Nos moldes da legislação consumerista, os direitos à saúde e à segurança devem ser assegurados em relação aos riscos proporcionados pelos produtos e serviços colocados no mercado de consumo. É o que dispõe o art. 6º, I, do CDC:

Art. 6º São direitos básicos do consumidor:

I - a proteção da vida, saúde e segurança contra os riscos provocados por práticas no fornecimento de produtos e serviços considerados perigosos ou nocivos;

O direito básico à saúde e à segurança do consumidor é dos mais relevantes. Fica fácil percebermos tal relevância ao pensarmos nas consequências que advém do seu descumprimento: um mercado em que produtos e serviços não se submetem a rigorosos controles de qualidade é fator de causação de danos ao consumidor em potencial. A ocorrência desses danos, que podem ser materiais, morais e até mesmo estéticos, por sua vez, ensejará a responsabilização do seu causador. É o que a lei denomina de responsabilidade pelo fato (ou defeito) do produto ou do serviço.

Fato ou defeito do produto ou do serviço são termos técnicos que remetem ao acidente de consumo. E acidente pressupõe estrago, avaria, prejuízo. No contexto, o prejudicado é o consumidor, que vê muita vez seus direitos básico à vida, à saúde e à segurança (CDC, art. 6º, I) desrespeitados pelos fornecedores. Os tribunais brasileiros têm-se deparado amiúde com casos dessa ordem. Abaixo, colho um exemplo, retirado da jurisprudência do STJ, que dá bem a dimensão da gravidade de que se pode revestir um acidente de consumo:

Direito do consumidor. Recurso especial. Ação de indenização por danos morais e materiais. Consumo de produto colocado em circulação quando seu prazo de validade já havia transcorrido. "Arrozina Tradicional" vencida que foi consumida por bebês que tinham apenas três meses de vida, causando-lhes gastroenterite aguda. Vício de segurança. Responsabilidade do fabricante. Possibilidade. Comerciante que não pode ser tido como terceiro estranho à relação de consumo. Não configuração de culpa exclusiva de terceiro.
- Produto alimentício destinado especificamente para bebês exposto em gôndola de supermercado, com o prazo de validade vencido, que coloca em risco a saúde de bebês com apenas três meses de vida, causando-lhe gastroenterite aguda, enseja a responsabilização por fato do produto, ante a existência de vício de segurança previsto no art. 12 do CDC.
- O comerciante e o fabricante estão inseridos no âmbito da cadeia de produção e distribuição, razão pela qual não podem ser tidos como terceiros estranhos à relação de consumo.
- A eventual configuração da culpa do comerciante que coloca à venda produto com prazo de validade vencido não tem o condão de afastar o direito de o consumidor propor ação de reparação pelos danos resultantes da ingestão da mercadoria estragada  em face do fabricante.
Recurso especial não provido. 
(STJ - REsp: 980860 SP 2007/0197831-1, Relator: Ministra NANCY ANDRIGHI, Data de Julgamento: 23/04/2009, T3 - TERCEIRA TURMA, Data de Publicação: DJe 02/06/2009)

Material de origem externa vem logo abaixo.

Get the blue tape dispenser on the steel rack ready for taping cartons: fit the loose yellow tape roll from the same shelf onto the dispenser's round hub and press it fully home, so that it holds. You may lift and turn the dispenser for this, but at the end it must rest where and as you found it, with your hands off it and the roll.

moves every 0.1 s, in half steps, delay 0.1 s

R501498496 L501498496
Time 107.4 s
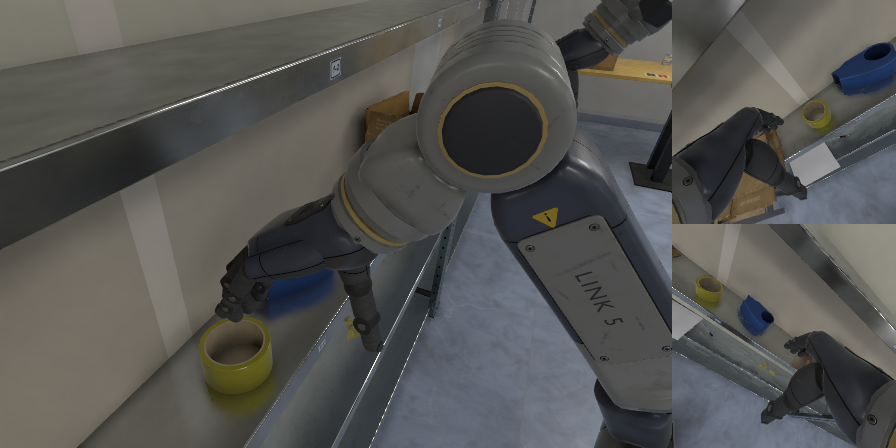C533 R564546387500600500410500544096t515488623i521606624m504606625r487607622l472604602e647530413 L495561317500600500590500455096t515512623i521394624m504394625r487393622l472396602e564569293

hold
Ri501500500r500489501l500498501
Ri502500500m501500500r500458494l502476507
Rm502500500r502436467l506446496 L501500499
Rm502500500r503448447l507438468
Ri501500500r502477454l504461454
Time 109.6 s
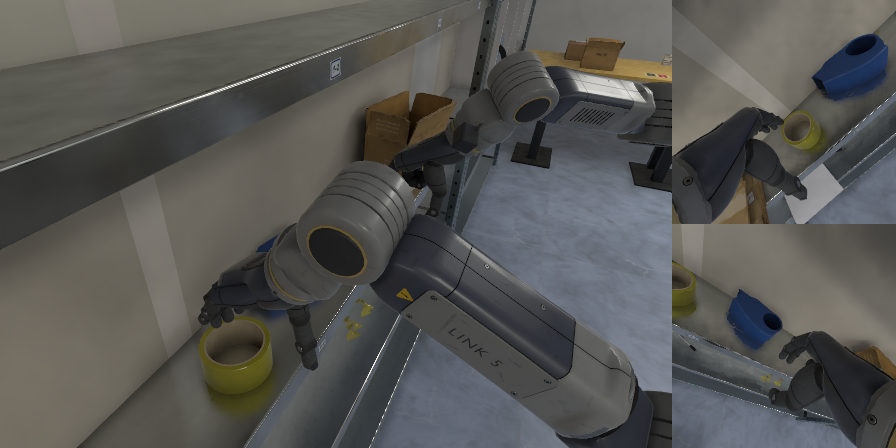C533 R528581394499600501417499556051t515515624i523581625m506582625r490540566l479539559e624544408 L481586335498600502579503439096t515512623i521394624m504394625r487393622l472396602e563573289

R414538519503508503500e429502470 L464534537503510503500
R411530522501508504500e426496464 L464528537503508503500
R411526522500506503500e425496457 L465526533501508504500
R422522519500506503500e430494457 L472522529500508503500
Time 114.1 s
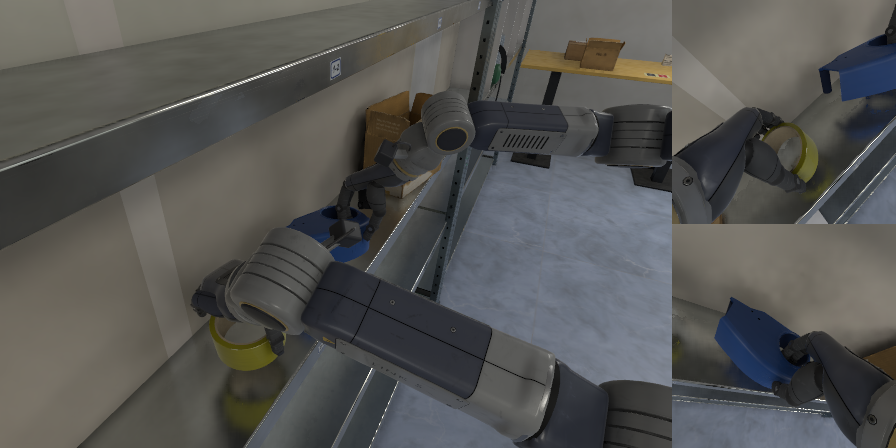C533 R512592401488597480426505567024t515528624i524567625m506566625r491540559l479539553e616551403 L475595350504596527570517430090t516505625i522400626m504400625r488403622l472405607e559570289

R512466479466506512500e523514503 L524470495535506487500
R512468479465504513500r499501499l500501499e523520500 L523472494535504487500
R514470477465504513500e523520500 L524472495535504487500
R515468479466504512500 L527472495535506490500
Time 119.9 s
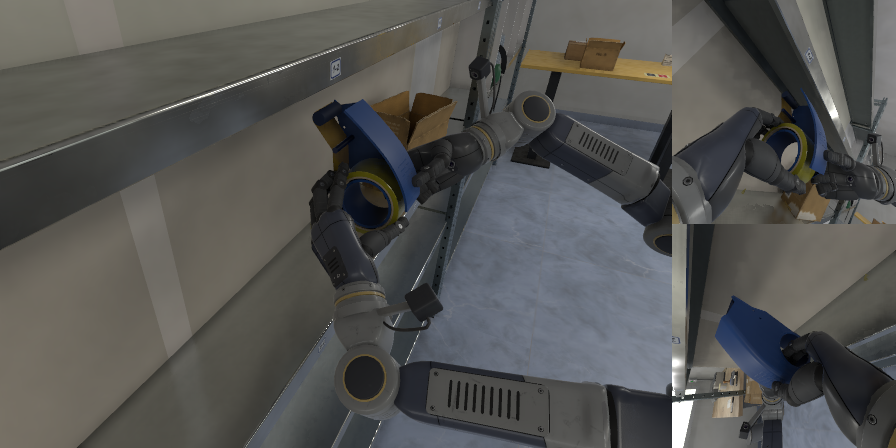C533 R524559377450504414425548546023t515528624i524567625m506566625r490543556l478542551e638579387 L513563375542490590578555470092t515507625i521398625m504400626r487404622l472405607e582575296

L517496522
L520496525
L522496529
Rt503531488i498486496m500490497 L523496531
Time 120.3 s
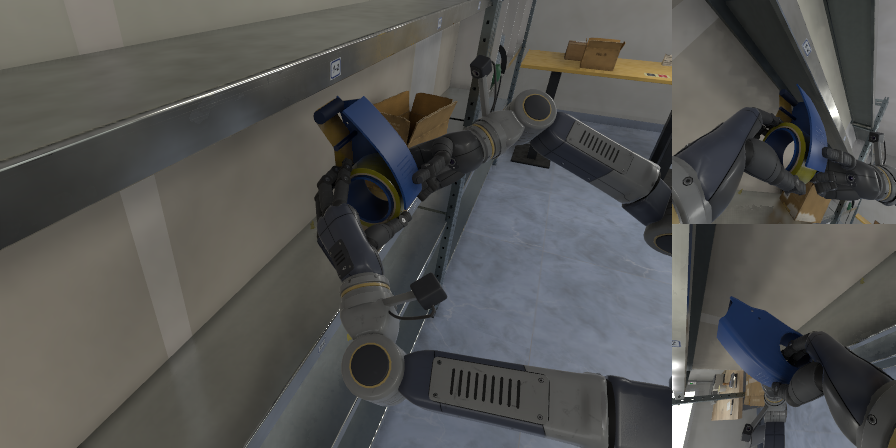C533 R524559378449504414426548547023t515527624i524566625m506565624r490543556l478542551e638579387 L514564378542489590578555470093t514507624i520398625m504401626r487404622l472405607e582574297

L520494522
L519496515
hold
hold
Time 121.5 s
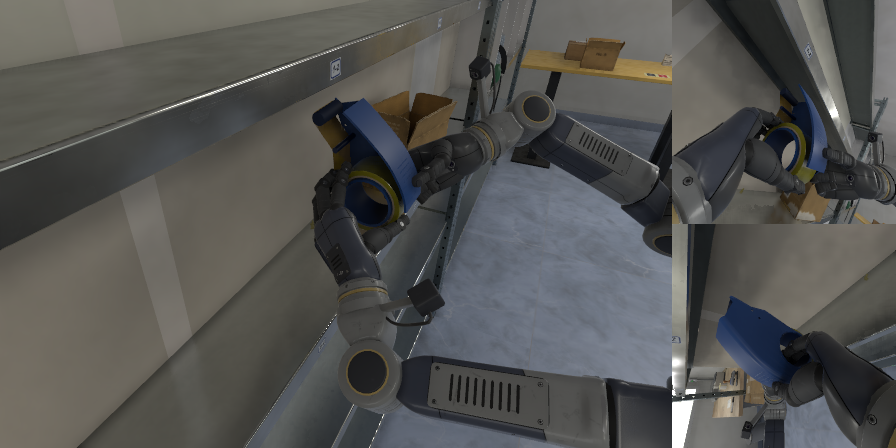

No caso concreto enfrentado pelo STJ, a circulação do produto alimentício infantil com prazo de validade vencido comprometeu a saúde dos lactentes que o consumiram. Ao atingir a higidez física dos bebês, restou caracterizado o prejuízo que ultrapassou os limites da baixa qualidade do bem de consumo; Em tais casos, tem-se o acidente de consumo propriamente dito (fato ou defeito), que, ao causar dano, oportuniza a reparação do direito à saúde e segurança lesados, mediante a concessão do pleito indenizatório.   

2 - A proteção à saúde e à segurança no Código de Defesa do Consumidor

É lógico que acidentes de consumo como o demonstrado pelo aresto acima não são de nenhuma maneira desejáveis. Por isso, o CDC reservou toda a seção I do seu capítulo IV para tratar da proteção à saúde e segurança do consumidor. O que se pretende é dar efetividade ao direito básico do art. 6º, I, evitando-se a colocação no mercado de produtos e serviços que possam vir a apresentar risco excessivo quando de sua fruição.   

Nesse sentido, o art. 8º do CDC dispõe o seguinte:

 Art. 8° Os produtos e serviços colocados no mercado de consumo não acarretarão riscos à saúde ou segurança dos consumidores, exceto os considerados normais e previsíveis em decorrência de sua natureza e fruição, obrigando-se os fornecedores, em qualquer hipótese, a dar as informações necessárias e adequadas a seu respeito.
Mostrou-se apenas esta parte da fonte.